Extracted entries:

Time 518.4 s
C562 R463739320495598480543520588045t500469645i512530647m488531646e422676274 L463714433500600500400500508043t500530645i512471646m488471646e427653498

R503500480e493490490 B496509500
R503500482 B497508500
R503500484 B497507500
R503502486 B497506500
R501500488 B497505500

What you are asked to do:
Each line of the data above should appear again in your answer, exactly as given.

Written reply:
Time 518.4 s
C562 R463739320495598480543520588045t500469645i512530647m488531646e422676274 L463714433500600500400500508043t500530645i512471646m488471646e427653498

R503500480e493490490 B496509500
R503500482 B497508500
R503500484 B497507500
R503502486 B497506500
R501500488 B497505500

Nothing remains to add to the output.